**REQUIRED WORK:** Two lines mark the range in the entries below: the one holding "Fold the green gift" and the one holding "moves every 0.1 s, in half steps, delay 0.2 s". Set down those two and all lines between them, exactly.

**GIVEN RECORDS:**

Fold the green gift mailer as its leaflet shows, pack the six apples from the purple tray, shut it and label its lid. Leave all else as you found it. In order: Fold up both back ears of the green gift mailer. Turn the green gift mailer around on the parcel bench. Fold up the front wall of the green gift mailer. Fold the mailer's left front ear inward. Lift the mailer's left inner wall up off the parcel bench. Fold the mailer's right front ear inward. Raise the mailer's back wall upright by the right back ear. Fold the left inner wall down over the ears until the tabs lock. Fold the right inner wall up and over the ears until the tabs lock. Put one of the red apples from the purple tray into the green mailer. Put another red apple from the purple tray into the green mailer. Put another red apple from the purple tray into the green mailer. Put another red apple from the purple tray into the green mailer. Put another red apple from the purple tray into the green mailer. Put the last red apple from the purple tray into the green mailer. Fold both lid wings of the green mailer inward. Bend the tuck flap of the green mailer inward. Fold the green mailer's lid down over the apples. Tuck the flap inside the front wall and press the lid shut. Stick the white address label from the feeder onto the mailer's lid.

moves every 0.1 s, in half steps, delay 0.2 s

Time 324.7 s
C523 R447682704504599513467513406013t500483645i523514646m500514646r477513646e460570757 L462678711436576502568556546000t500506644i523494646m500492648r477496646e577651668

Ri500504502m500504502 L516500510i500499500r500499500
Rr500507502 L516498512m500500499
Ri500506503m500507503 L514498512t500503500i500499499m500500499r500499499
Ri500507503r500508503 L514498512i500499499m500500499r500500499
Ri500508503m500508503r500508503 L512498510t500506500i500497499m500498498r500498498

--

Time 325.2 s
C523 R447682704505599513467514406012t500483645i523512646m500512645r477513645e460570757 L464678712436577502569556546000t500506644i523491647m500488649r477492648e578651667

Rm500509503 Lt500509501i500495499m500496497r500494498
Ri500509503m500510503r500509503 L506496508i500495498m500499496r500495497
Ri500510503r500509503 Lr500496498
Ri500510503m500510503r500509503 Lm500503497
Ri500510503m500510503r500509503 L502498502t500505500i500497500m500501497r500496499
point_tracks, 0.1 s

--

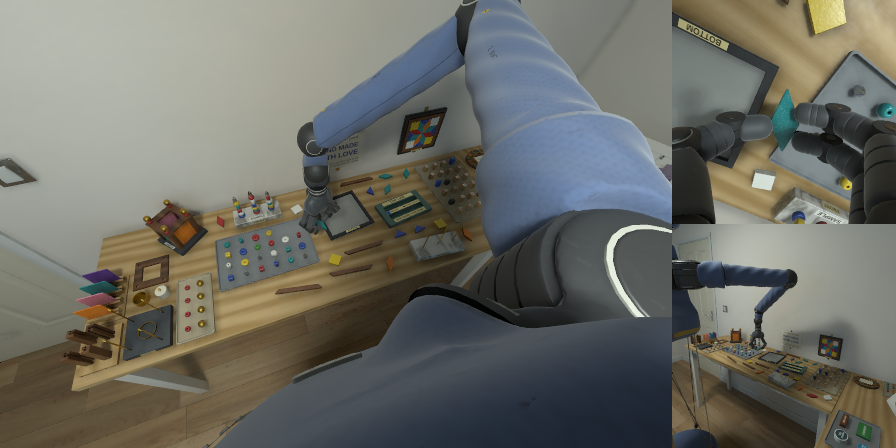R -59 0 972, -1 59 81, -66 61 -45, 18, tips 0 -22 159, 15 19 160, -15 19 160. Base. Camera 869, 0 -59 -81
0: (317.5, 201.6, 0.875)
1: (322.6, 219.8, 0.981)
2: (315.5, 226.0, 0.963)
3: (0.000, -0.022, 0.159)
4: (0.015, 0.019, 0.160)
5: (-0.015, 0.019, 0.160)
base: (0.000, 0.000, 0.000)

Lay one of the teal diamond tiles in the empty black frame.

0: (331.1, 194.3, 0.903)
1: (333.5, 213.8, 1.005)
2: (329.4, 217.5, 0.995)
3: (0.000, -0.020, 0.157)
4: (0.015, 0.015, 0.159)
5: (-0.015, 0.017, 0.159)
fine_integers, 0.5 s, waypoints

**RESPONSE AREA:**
Fold the green gift mailer as its leaflet shows, pack the six apples from the purple tray, shut it and label its lid. Leave all else as you found it. In order: Fold up both back ears of the green gift mailer. Turn the green gift mailer around on the parcel bench. Fold up the front wall of the green gift mailer. Fold the mailer's left front ear inward. Lift the mailer's left inner wall up off the parcel bench. Fold the mailer's right front ear inward. Raise the mailer's back wall upright by the right back ear. Fold the left inner wall down over the ears until the tabs lock. Fold the right inner wall up and over the ears until the tabs lock. Put one of the red apples from the purple tray into the green mailer. Put another red apple from the purple tray into the green mailer. Put another red apple from the purple tray into the green mailer. Put another red apple from the purple tray into the green mailer. Put another red apple from the purple tray into the green mailer. Put the last red apple from the purple tray into the green mailer. Fold both lid wings of the green mailer inward. Bend the tuck flap of the green mailer inward. Fold the green mailer's lid down over the apples. Tuck the flap inside the front wall and press the lid shut. Stick the white address label from the feeder onto the mailer's lid.

moves every 0.1 s, in half steps, delay 0.2 s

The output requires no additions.